Com os termómetros a derreterem que nem gelados perto dos 40 graus centígrados, os mais incondicionais adeptos do tempo quente podem gritar sem medo e a plenos pulmões “Finalmente o Verão” (Planeta Tangerina, 2015), título da novela gráfica assinada pelas primas Jullian Tamaki e Mariko Tamaki que se vem juntar à recomendada colecção Dois Passos e Um Salto.
Estamos, porém, muito longe de um livro que tenha como grande inspiração ou mote a estação mais quente do ano. O calor, aqui, serve apenas de pano de fundo para uma tragédia de grande amplitude, uma que assinala o fim da infância, a entrada na adolescência e as dores – físicas e psicológicas – associadas ao inevitável processo de crescimento.
Desde pequena que Rose, a narradora deste livro de banda desenhada pintado a azul e branco – que deve andar nas suas 16 primaveras -, passa as férias de Verão em Awago Beach, numa cabana junto ao lago com ar de refúgio. É lá que encontra, desde que se consegue lembrar de si própria, a amiga Windy, cerca de dois anos mais nova e que é uma espécie de irmã. E, se a pequena diferença de idades que as separa nunca foi um problema, de súbito parece haver uma geração inteira entre elas.
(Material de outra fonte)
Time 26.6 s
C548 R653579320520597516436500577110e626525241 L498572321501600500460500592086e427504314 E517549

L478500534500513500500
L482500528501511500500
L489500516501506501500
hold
Este ano, ao contrário dos anteriores, há algo diferente no ar, que faz com que Rose pressentia um verão muito diferente, começando pelos pais que não perdem uma oportunidade para discutir um com o outro. Quanto a Rose e Windy vão dividindo o tempo entre idas à praia e passagens cada vez mais frequentes pela loja da aldeia, onde compram gomas e alugam filmes de terror – entre os alugueres estão filmes de culto como “Tubarão”, “Sexta-Feira 13” ou “Massacre no Texas”.
Será nessa loja, onde trabalha um rapaz mais velho chamado Duncan, que as raparigas assistirão ao nascimento de um drama juvenil, uma espécie de telenovela de verão muito séria – lembram-se do último episódio da série “Verão Azul”? -, que terá nas suas vidas um peso muito maior do que o esperado, como se algo nelas – sobretudo em Rose – se tivesse partido sem haver qualquer possibilidade de conserto.
Os desenhos de Jillian Tamaki são envolventes no uso que faz do branco e das muitas variações de azuis, reflectindo muitas das suas influências e paixões onde se inclui, também, algum perfume manga. A ilustração dupla das páginas 54 e 55, por exemplo, transmite de forma superior o ambiente anárquico do quarto de uma adolescente: uma jovem deitada numa cama por fazer, pés descalços sobre lençóis e coberta, roupa usada no chão e pendurada onde ainda há sítio, copos de vidro pousados na mesa de cabeceira e no chão, todo o tipo de objectos fora do lugar.
Um livro belíssimo sobre a perda da inocência e as diferentes e impartilháveis etapas de crescimento, que levou para casa um sem número de distinções.